Five Questions With Yana Kesala

Solo Performance Festival #5 continues! Tonight, the lovely and talented Yana Kesala presents her show, The Ukrainian Dentist’s Daughter, based on her own experiences as an immigrant. Tickets are $12 adv/$15 at the door; this show closes May 4.

1. Where did you grow up, and how did you end up where you are now?
I played Ophelia in college and fell in love with my Hamlet. He had grown up in Kirkland and so a friend and I ended up taking a road trip here to check out the area where my crush had grown up. Falling in love with Puget Sound was an unexpected surprise–I just felt at home with the energy in this place as I never had in any of the other places I had lived: Chicago, San Francisco, Boston, and London. Growing up in Chicago I had honestly never thought twice about Seattle: I associated it with grunge music and men in plaid. But here I am–a Greenlake dwelling coffee junkie who works at a fair-trade and organic chocolate factory to fund my theater addiction. Life is grand.

2. Which performance, song, play, movie, painting, or other work of art had the biggest influence on you and why?
Evelyn and the Polka King was a play I saw in the fall of 1993 at the Steppenwolf in the fourth grade. I have absolutely no idea why I loved it so much, and reviews I have looked up for that production rate it as mediocre as best. But man, did I adore it. The music and the jokes, the energy: they just all looked like they were having so much fun! I wanted to play! I grew up with my parents taking me to the Steppenwolf and the Goodman in Chicago, along with museum trips and opera outings.  Being Ukrainian, loving the arts is just in your blood.

3. What skill, talent, or attribute do you most wish you had and why?
I wish I could wear lipstick without eating it all off or it ending up on my teeth.

4. What do you do to make a living? Describe a normal day.
My normal day changes all the time. Right now I’m a tour guide and work in the retail store at Theo Chocolate, the fair-trade organic chocolate factory in Fremont. I work there daytimes four days a week and on my days off from there I assistant teach with Macha Monkey Productions at Hawthorne Elementary in South Seattle: we’re working with 4th and 5th graders to guide them in the writing and production of plays based on civil and labor rights issues.  Free time outside of that lately has been committed to the writing, editing, rehearsing, and promotion of my solo show.  Not all of these activities pay me right now…but it’s spring, and I’m sowing the seeds for a (hopefully!) bountiful harvest in the coming months.

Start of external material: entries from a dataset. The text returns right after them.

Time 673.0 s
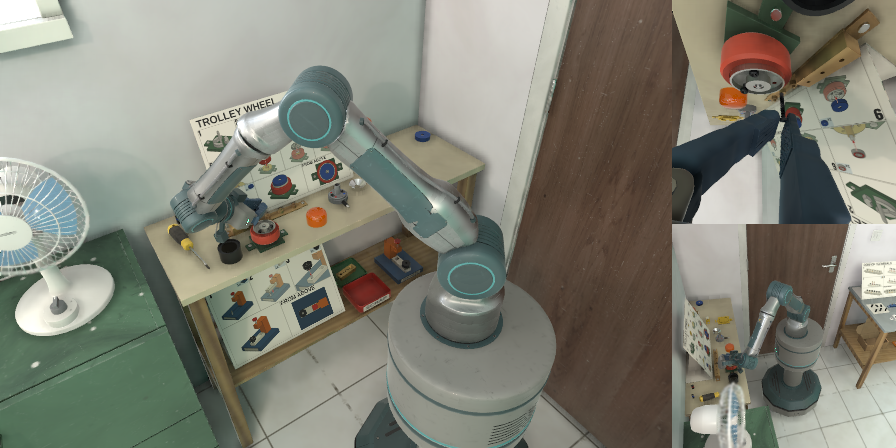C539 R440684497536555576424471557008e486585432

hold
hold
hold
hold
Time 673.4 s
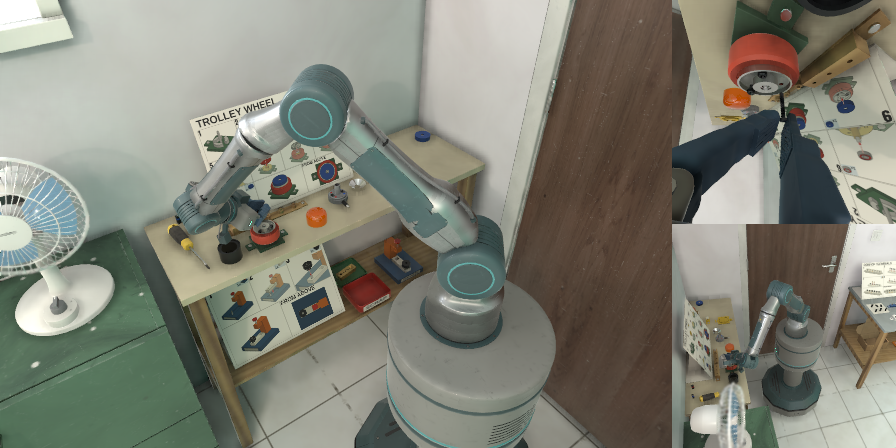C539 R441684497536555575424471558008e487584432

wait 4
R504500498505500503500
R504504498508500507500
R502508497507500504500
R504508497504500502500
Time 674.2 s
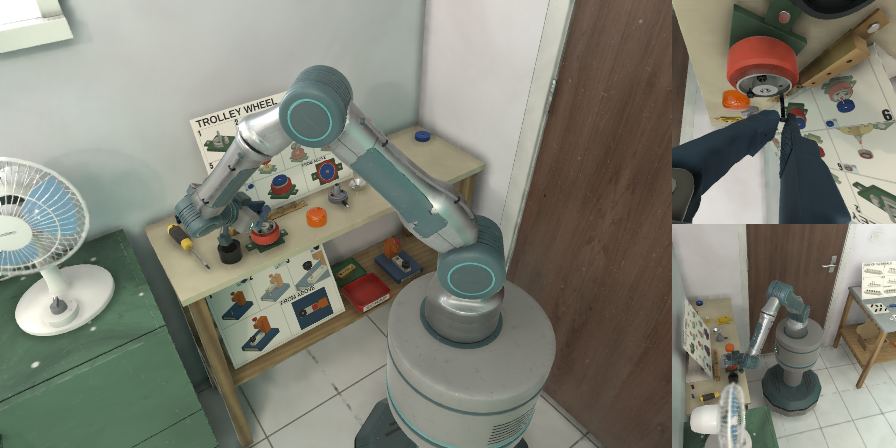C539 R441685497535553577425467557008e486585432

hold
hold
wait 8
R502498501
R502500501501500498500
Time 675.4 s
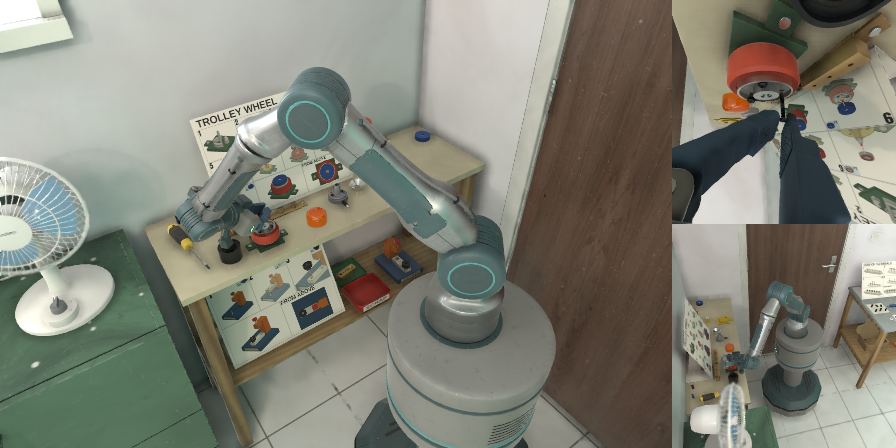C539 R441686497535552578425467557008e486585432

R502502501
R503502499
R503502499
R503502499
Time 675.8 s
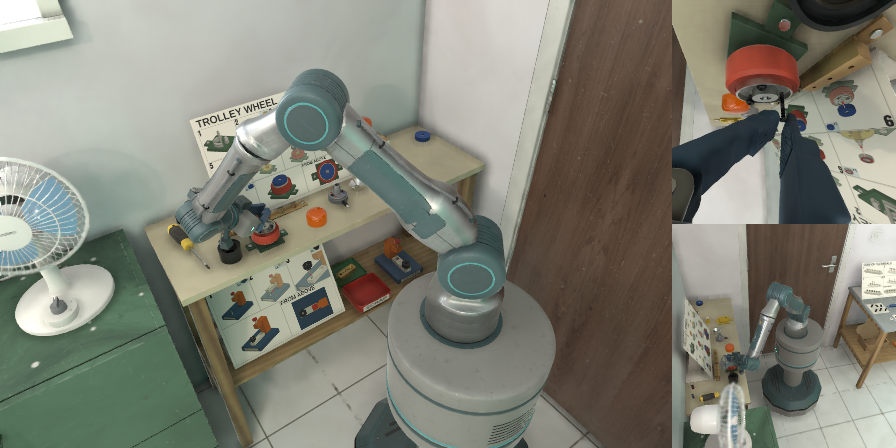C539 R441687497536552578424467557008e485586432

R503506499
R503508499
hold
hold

5. Why solo performance? What made you decide to pursue this show in this form?
February of 2009 I toured to Australia with theater simple. We performed multiple shows over nine weeks and I got to see a part of the world I never had before.  I made some great friends that were cut from the same piece of cloth that I am, despite being born and raised 7,000 miles away. I couldn’t leave without knowing that I’d be back someday. I had also been really inspired by all the productions I had seen in Australia and at the Edmonton Fringe in Canada, where I had toured with theater simple the summer before.  The chances that another opportunity for me to travel internationally with a great show and theater were highly unlikely…so I decided to change the odds. Creating my own touring show with just me as writer, director, and performer meant fewer people to pay. Much of it was a business decision. The majority of it, though, sprouted from a desire to create the perfect role for myself.  Every actor can relate to the feeling of constantly trying to be the solution to the problem when you walk into the audition room. In The Ukrainian Dentist’s Daughter, I am the solution: this role was literally written for me and my strengths. Writing this play also prompted me to interview my mother and get all her amazing life stories on paper in a cohesive and shareable way. She’s a cool lady. I like her a lot. I’m super excited for her to see this show inspired by her life.